Determine a UUID from a string containing the first few characters.

uuid_shortener

Calculates the shortest unique prefix for a UUID, returning with dashes.

FormatResult

Bases: NamedTuple

Container for a formatted value and its display metadata.

Parameters:

Name Type Description Default
text str
None
justify str
'left'
style str | None
None
Source code in src/aimbat/utils/_table.py
class FormatResult(NamedTuple):
    """Container for a formatted value and its display metadata."""

    text: str
    justify: str = "left"
    style: str | None = None

delete_sampledata

delete_sampledata() -> None

Delete sample data.

Source code in src/aimbat/utils/_sampledata.py
def delete_sampledata() -> None:
    """Delete sample data."""

    logger.info(f"Deleting sample data in {settings.sampledata_dir}.")

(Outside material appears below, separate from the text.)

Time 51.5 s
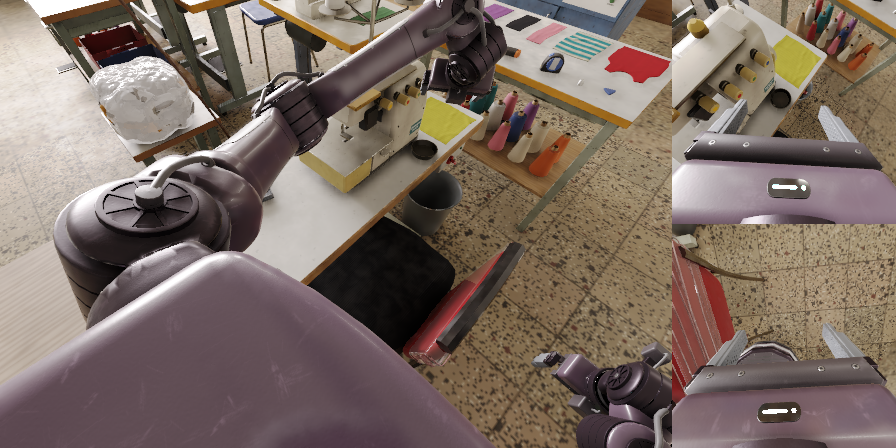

    shutil.rmtree(settings.sampledata_dir)

download_sampledata

download_sampledata(force: bool = False) -> None

Download sample data.

Source code in src/aimbat/utils/_sampledata.py
def download_sampledata(force: bool = False) -> None:
    """Download sample data."""

    logger.info(
        f"Downloading sample data from {settings.sampledata_src} to {settings.sampledata_dir}."
    )

    if (
        settings.sampledata_dir.exists()
        and len(os.listdir(settings.sampledata_dir)) != 0
    ):
        if force is True:
            delete_sampledata()
        else:
            raise FileExistsError(
                f"The directory {settings.sampledata_dir} already exists and is non-empty."
            )

    with urlopen(settings.sampledata_src) as zipresp:
        logger.debug(f"Extracting sample data to {settings.sampledata_dir}.")
        with ZipFile(BytesIO(zipresp.read())) as zfile:
            zfile.extractall(settings.sampledata_dir)

    logger.info("Sample data downloaded and extracted successfully.")

get_title_map cached

get_title_map(
    model_class: type[BaseModel],
) -> dict[str, str]

Creates a mapping from field names to their 'title' metadata.

Source code in src/aimbat/utils/_pydantic.py
@lru_cache(maxsize=None)
def get_title_map(model_class: type[BaseModel]) -> dict[str, str]:
    """Creates a mapping from field names to their 'title' metadata."""
    mapping: dict[str, str] = {}

    for name, info in model_class.model_fields.items():
        mapping[name] = info.title or name.replace("_", " ")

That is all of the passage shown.